2. Sensitive Information May Be Compromised
Information security policies need to be defined, monitored, and enforced. While it’s common for businesses to have security policies in place, education about those policies, and the enforcement of those policies, sometimes fall short. Without appropriate precautions, security leaks can happen innocently, or you could be opening the door to intentional bad actors.
Cloud-based services can expose organizations to risks that users haven’t considered, especially when the service’s terms of use are not understood. Asurvey of 4,140 business and IT managers, conducted in July 2012 by The Ponemon Institute and sponsored by Thales e-Security, revealed that 63% of respondents did not know what cloud providers are doing to protect their sensitive or confidential data.

3. Faulty Data = Erroneous Conclusions
There is no shortage of data to analyze. However, inadequate data quality and access to only a subset of information can negatively impact the accuracy of analytics and, ultimately, decision making.
In an interview with InformationWeek, Jim Sterne, founder of the eMetrics Summit and the Digital Analytics Association, warned that the relative reliability of sources needs to be considered since CRM system data, onsite user behavior data, and social media sentiment analysis data are not equally trustworthy.
“If I’m looking at a dashboard as a senior executive and I know where the data came from and how it was cleansed and blended, I’m looking at the numbers as if they have equal weight,” he said. “It’s like opening up a spice cabinet and assuming each spice is as spicy as any other. I will make bad decisions because I don’t know how the information was derived.”

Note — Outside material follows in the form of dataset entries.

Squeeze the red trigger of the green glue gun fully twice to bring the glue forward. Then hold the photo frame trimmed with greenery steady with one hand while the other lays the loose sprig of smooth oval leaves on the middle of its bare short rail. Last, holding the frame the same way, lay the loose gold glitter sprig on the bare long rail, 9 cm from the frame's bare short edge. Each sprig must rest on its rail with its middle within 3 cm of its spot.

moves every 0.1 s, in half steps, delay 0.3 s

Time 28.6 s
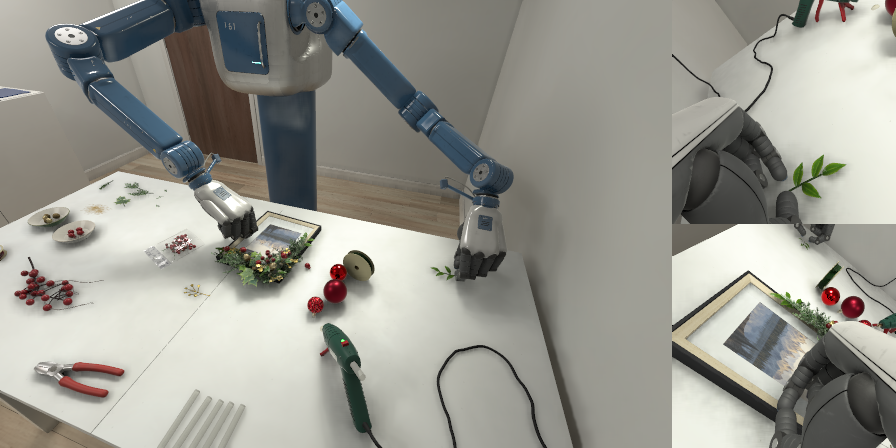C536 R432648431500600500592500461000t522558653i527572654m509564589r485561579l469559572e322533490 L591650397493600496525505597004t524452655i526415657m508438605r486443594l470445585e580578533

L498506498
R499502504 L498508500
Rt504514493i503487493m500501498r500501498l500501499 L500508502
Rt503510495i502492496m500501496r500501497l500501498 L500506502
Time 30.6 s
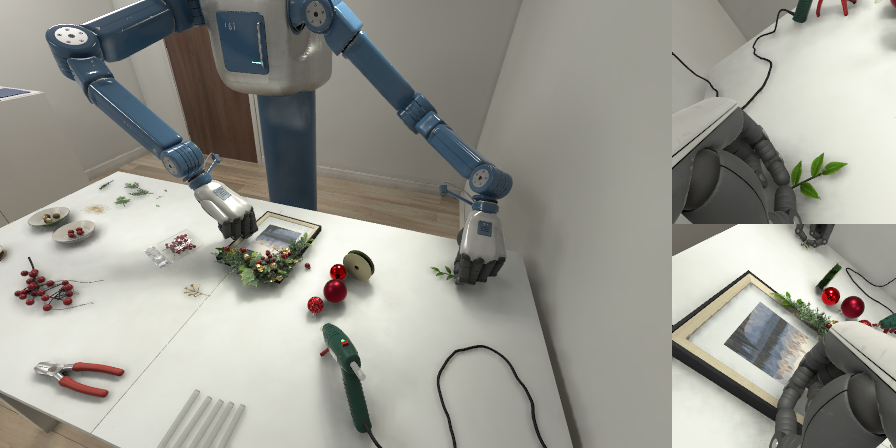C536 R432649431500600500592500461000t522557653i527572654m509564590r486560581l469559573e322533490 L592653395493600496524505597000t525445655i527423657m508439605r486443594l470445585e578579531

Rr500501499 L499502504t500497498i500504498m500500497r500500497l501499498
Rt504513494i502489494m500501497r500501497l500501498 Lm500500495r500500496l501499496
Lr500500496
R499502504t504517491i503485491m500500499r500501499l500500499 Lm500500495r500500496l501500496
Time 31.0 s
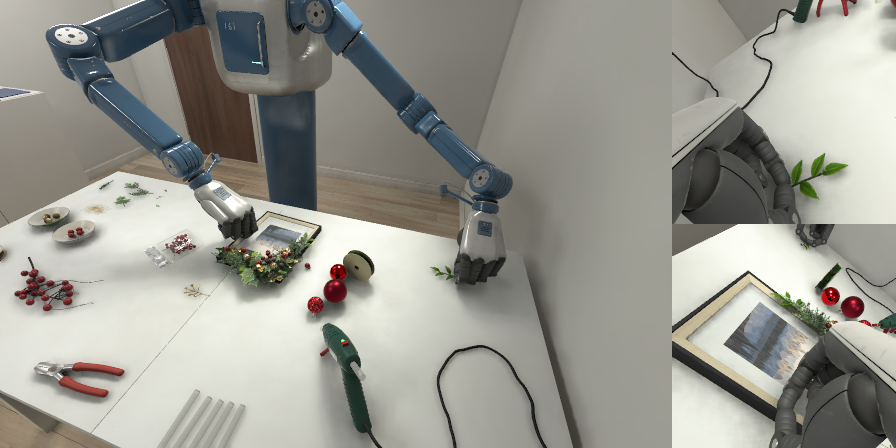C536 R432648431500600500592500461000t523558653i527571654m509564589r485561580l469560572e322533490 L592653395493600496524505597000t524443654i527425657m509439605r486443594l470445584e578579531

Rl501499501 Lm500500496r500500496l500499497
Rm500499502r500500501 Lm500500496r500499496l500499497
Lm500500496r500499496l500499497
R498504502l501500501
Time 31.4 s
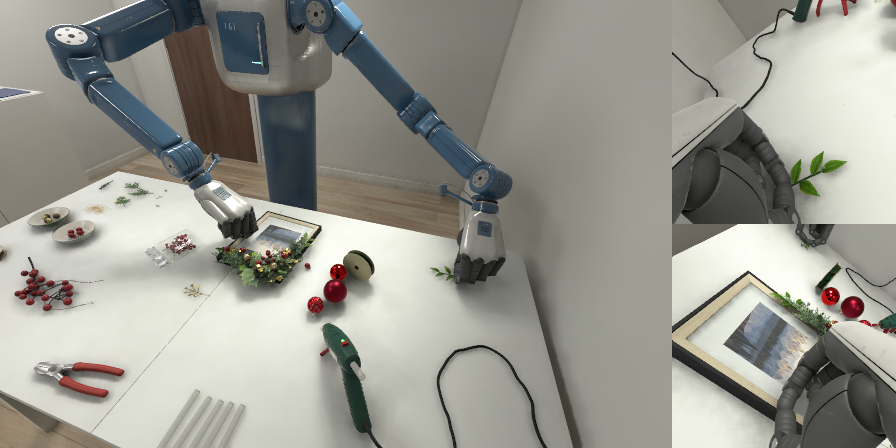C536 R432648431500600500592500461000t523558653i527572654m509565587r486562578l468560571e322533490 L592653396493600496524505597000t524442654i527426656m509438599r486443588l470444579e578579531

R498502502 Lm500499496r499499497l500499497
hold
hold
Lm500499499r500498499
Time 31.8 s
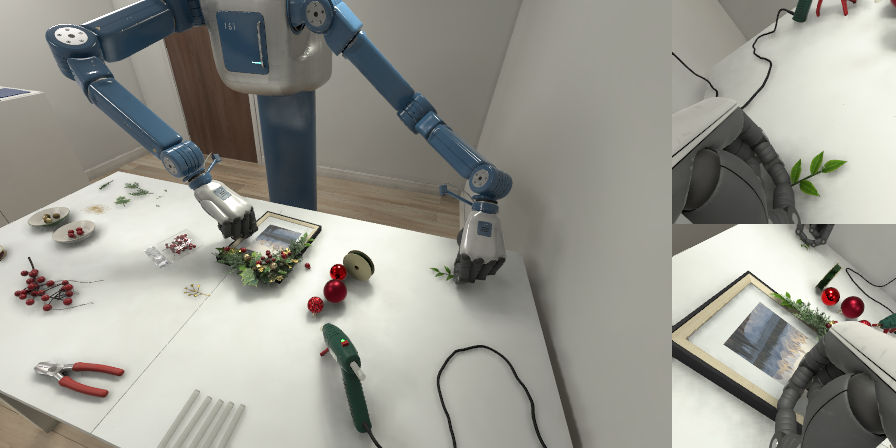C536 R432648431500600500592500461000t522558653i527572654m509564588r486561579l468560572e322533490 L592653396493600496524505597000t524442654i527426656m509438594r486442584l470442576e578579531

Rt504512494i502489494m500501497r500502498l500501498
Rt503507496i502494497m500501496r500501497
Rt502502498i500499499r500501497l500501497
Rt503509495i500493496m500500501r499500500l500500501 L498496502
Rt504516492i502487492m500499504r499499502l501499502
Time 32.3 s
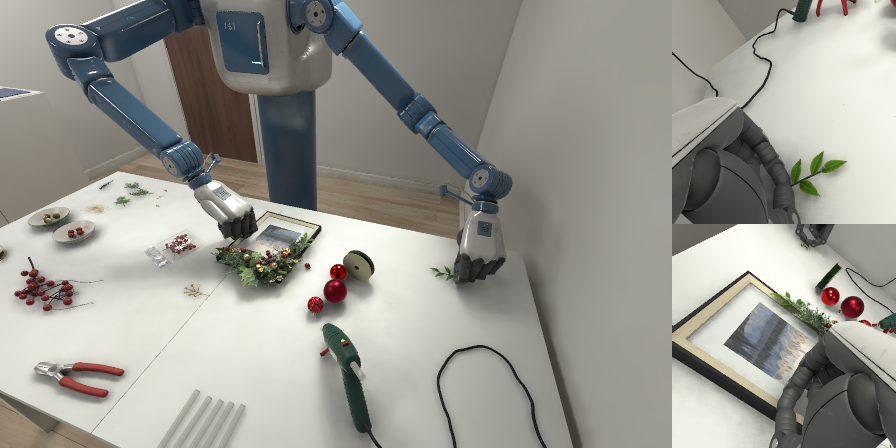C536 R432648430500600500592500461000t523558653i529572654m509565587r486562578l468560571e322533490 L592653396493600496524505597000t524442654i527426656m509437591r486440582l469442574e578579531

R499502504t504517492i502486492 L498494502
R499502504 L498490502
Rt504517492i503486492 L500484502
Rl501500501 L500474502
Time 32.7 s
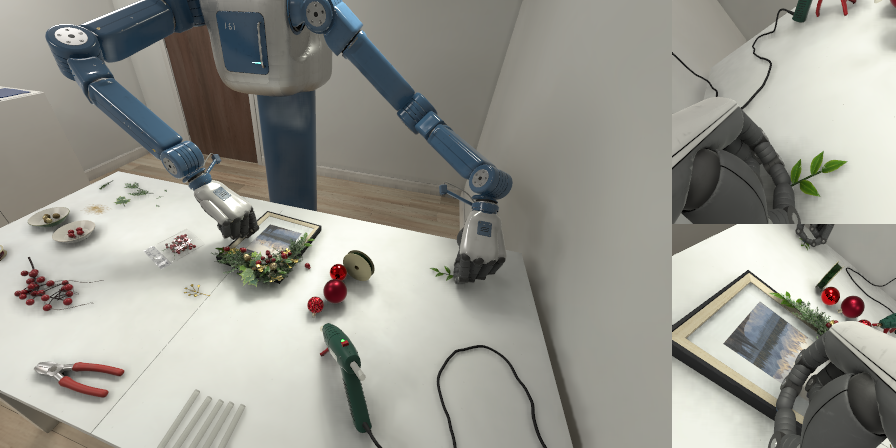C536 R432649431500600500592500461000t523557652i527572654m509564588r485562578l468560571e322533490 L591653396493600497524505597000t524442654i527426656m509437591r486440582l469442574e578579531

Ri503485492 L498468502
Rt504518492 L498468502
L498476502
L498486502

4. Not Getting What You Bought
Similar products often sound alike, but their actual capabilities can vary greatly. IT can help identify important differences.
While it may be tempting to purchase a product based on its exhaustive feature set or its latest enhancements, feature-based buying often proves to be a mistake because it omits or minimizes strategic thinking. To reduce the risk of buyer’s remorse, consulting with IT can help you assess your current and future requirements and help you choose a solution that aligns with your needs.

5. Scope Creep
Business users typically want immediate benefits from big data, analytics packages, and BI systems. But, if the project has a lot of technological complexity — and particularly if it involves tech dependencies that are outside the control of your department — it’s often best to implement in phases. Approaching large initiatives as one big project may prove to be more complicated, time-consuming, and costly than anticipated.
IT can help you break a large, difficult-to-manage project into several smaller projects, each of which has its own timeline and goals. That way, you can set realistic end-user and C-suite expectations and effectively control risks. Phasing large projects can also provide you with the flexibility you need to adjust your implementation as business requires.

6. Missing Out On Prior Experience
IT professionals and outsourced IT resources often have prior experience with BI and analytics implementations that are specific or relevant to your department. Some of them have implemented solutions in other companies, departments, or industries and have gained valuable insight from those experiences. When armed with such knowledge, they can help you understand potential opportunities, challenges, and pitfalls you may not have considered which can affect planning, implementation, and the choice of solutions.